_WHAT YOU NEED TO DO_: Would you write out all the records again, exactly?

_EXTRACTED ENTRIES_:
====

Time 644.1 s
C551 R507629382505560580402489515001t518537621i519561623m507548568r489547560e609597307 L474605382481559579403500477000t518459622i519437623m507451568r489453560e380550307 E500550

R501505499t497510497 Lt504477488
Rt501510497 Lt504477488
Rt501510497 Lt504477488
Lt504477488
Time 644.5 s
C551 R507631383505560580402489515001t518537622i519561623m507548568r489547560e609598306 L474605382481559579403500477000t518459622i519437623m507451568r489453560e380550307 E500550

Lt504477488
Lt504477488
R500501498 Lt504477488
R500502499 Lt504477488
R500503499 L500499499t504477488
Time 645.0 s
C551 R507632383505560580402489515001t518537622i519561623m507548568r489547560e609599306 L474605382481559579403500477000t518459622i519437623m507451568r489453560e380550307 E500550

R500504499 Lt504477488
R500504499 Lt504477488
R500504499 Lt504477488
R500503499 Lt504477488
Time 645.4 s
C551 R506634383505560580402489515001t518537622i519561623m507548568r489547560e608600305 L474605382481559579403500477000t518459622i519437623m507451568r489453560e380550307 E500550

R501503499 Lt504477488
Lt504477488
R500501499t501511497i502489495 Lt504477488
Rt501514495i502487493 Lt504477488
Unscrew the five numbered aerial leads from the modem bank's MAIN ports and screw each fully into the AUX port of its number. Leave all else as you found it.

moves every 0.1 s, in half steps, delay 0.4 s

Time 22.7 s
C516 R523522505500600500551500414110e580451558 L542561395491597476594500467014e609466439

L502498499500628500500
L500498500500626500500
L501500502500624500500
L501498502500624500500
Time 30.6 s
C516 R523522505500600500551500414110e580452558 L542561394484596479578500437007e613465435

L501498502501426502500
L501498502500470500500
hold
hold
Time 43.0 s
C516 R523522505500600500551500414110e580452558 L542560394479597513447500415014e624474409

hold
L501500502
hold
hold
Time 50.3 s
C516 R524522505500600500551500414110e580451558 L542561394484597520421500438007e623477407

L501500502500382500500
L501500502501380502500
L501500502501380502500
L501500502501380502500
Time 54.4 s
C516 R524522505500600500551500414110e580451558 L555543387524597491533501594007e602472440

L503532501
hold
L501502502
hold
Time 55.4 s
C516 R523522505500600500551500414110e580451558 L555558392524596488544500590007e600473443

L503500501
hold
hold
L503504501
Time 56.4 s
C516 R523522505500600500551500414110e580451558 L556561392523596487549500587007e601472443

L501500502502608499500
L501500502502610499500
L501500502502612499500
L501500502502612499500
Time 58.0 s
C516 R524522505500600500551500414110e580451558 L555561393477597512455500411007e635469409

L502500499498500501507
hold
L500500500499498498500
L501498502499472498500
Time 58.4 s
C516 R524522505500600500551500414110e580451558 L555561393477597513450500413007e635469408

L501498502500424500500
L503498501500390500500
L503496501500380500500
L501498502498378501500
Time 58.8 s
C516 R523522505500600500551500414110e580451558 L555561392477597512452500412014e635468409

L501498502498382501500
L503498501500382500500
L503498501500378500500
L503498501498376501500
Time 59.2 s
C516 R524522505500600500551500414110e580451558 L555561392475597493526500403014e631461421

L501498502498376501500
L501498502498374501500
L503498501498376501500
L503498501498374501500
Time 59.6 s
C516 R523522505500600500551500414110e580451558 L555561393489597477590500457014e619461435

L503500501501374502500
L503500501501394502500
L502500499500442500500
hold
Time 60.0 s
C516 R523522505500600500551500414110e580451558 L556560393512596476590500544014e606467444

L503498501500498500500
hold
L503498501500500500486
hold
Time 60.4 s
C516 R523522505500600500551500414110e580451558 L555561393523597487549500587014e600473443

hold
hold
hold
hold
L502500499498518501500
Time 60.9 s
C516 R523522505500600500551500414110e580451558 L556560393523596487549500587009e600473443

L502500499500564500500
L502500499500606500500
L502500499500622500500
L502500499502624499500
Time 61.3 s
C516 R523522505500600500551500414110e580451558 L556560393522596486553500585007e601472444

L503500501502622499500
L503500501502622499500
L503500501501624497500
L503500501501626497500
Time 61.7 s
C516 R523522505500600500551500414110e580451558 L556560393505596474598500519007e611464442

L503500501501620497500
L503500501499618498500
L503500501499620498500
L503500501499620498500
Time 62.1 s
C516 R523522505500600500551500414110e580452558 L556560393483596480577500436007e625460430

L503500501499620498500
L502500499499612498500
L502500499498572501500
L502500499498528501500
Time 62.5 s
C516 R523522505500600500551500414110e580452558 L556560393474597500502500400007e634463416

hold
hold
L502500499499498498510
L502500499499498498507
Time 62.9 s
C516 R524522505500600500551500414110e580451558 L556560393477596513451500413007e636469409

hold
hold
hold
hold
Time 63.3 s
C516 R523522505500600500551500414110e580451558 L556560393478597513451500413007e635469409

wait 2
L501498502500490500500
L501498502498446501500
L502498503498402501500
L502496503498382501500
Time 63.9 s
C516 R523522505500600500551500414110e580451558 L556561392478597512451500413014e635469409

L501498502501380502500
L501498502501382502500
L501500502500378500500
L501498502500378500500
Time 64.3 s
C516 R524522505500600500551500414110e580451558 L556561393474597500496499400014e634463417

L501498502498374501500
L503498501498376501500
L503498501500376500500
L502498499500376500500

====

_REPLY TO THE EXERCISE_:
Time 644.1 s
C551 R507629382505560580402489515001t518537621i519561623m507548568r489547560e609597307 L474605382481559579403500477000t518459622i519437623m507451568r489453560e380550307 E500550

R501505499t497510497 Lt504477488
Rt501510497 Lt504477488
Rt501510497 Lt504477488
Lt504477488
Time 644.5 s
C551 R507631383505560580402489515001t518537622i519561623m507548568r489547560e609598306 L474605382481559579403500477000t518459622i519437623m507451568r489453560e380550307 E500550

Lt504477488
Lt504477488
R500501498 Lt504477488
R500502499 Lt504477488
R500503499 L500499499t504477488
Time 645.0 s
C551 R507632383505560580402489515001t518537622i519561623m507548568r489547560e609599306 L474605382481559579403500477000t518459622i519437623m507451568r489453560e380550307 E500550

R500504499 Lt504477488
R500504499 Lt504477488
R500504499 Lt504477488
R500503499 Lt504477488
Time 645.4 s
C551 R506634383505560580402489515001t518537622i519561623m507548568r489547560e608600305 L474605382481559579403500477000t518459622i519437623m507451568r489453560e380550307 E500550

R501503499 Lt504477488
Lt504477488
R500501499t501511497i502489495 Lt504477488
Rt501514495i502487493 Lt504477488
Unscrew the five numbered aerial leads from the modem bank's MAIN ports and screw each fully into the AUX port of its number. Leave all else as you found it.

moves every 0.1 s, in half steps, delay 0.4 s

Time 22.7 s
C516 R523522505500600500551500414110e580451558 L542561395491597476594500467014e609466439

L502498499500628500500
L500498500500626500500
L501500502500624500500
L501498502500624500500
Time 30.6 s
C516 R523522505500600500551500414110e580452558 L542561394484596479578500437007e613465435

L501498502501426502500
L501498502500470500500
hold
hold
Time 43.0 s
C516 R523522505500600500551500414110e580452558 L542560394479597513447500415014e624474409

hold
L501500502
hold
hold
Time 50.3 s
C516 R524522505500600500551500414110e580451558 L542561394484597520421500438007e623477407

L501500502500382500500
L501500502501380502500
L501500502501380502500
L501500502501380502500
Time 54.4 s
C516 R524522505500600500551500414110e580451558 L555543387524597491533501594007e602472440

L503532501
hold
L501502502
hold
Time 55.4 s
C516 R523522505500600500551500414110e580451558 L555558392524596488544500590007e600473443

L503500501
hold
hold
L503504501
Time 56.4 s
C516 R523522505500600500551500414110e580451558 L556561392523596487549500587007e601472443

L501500502502608499500
L501500502502610499500
L501500502502612499500
L501500502502612499500
Time 58.0 s
C516 R524522505500600500551500414110e580451558 L555561393477597512455500411007e635469409

L502500499498500501507
hold
L500500500499498498500
L501498502499472498500
Time 58.4 s
C516 R524522505500600500551500414110e580451558 L555561393477597513450500413007e635469408

L501498502500424500500
L503498501500390500500
L503496501500380500500
L501498502498378501500
Time 58.8 s
C516 R523522505500600500551500414110e580451558 L555561392477597512452500412014e635468409

L501498502498382501500
L503498501500382500500
L503498501500378500500
L503498501498376501500
Time 59.2 s
C516 R524522505500600500551500414110e580451558 L555561392475597493526500403014e631461421

L501498502498376501500
L501498502498374501500
L503498501498376501500
L503498501498374501500
Time 59.6 s
C516 R523522505500600500551500414110e580451558 L555561393489597477590500457014e619461435

L503500501501374502500
L503500501501394502500
L502500499500442500500
hold
Time 60.0 s
C516 R523522505500600500551500414110e580451558 L556560393512596476590500544014e606467444

L503498501500498500500
hold
L503498501500500500486
hold
Time 60.4 s
C516 R523522505500600500551500414110e580451558 L555561393523597487549500587014e600473443

hold
hold
hold
hold
L502500499498518501500
Time 60.9 s
C516 R523522505500600500551500414110e580451558 L556560393523596487549500587009e600473443

L502500499500564500500
L502500499500606500500
L502500499500622500500
L502500499502624499500
Time 61.3 s
C516 R523522505500600500551500414110e580451558 L556560393522596486553500585007e601472444

L503500501502622499500
L503500501502622499500
L503500501501624497500
L503500501501626497500
Time 61.7 s
C516 R523522505500600500551500414110e580451558 L556560393505596474598500519007e611464442

L503500501501620497500
L503500501499618498500
L503500501499620498500
L503500501499620498500
Time 62.1 s
C516 R523522505500600500551500414110e580452558 L556560393483596480577500436007e625460430

L503500501499620498500
L502500499499612498500
L502500499498572501500
L502500499498528501500
Time 62.5 s
C516 R523522505500600500551500414110e580452558 L556560393474597500502500400007e634463416

hold
hold
L502500499499498498510
L502500499499498498507
Time 62.9 s
C516 R524522505500600500551500414110e580451558 L556560393477596513451500413007e636469409

hold
hold
hold
hold
Time 63.3 s
C516 R523522505500600500551500414110e580451558 L556560393478597513451500413007e635469409

wait 2
L501498502500490500500
L501498502498446501500
L502498503498402501500
L502496503498382501500
Time 63.9 s
C516 R523522505500600500551500414110e580451558 L556561392478597512451500413014e635469409

L501498502501380502500
L501498502501382502500
L501500502500378500500
L501498502500378500500
Time 64.3 s
C516 R524522505500600500551500414110e580451558 L556561393474597500496499400014e634463417

L501498502498374501500
L503498501498376501500
L503498501500376500500
L502498499500376500500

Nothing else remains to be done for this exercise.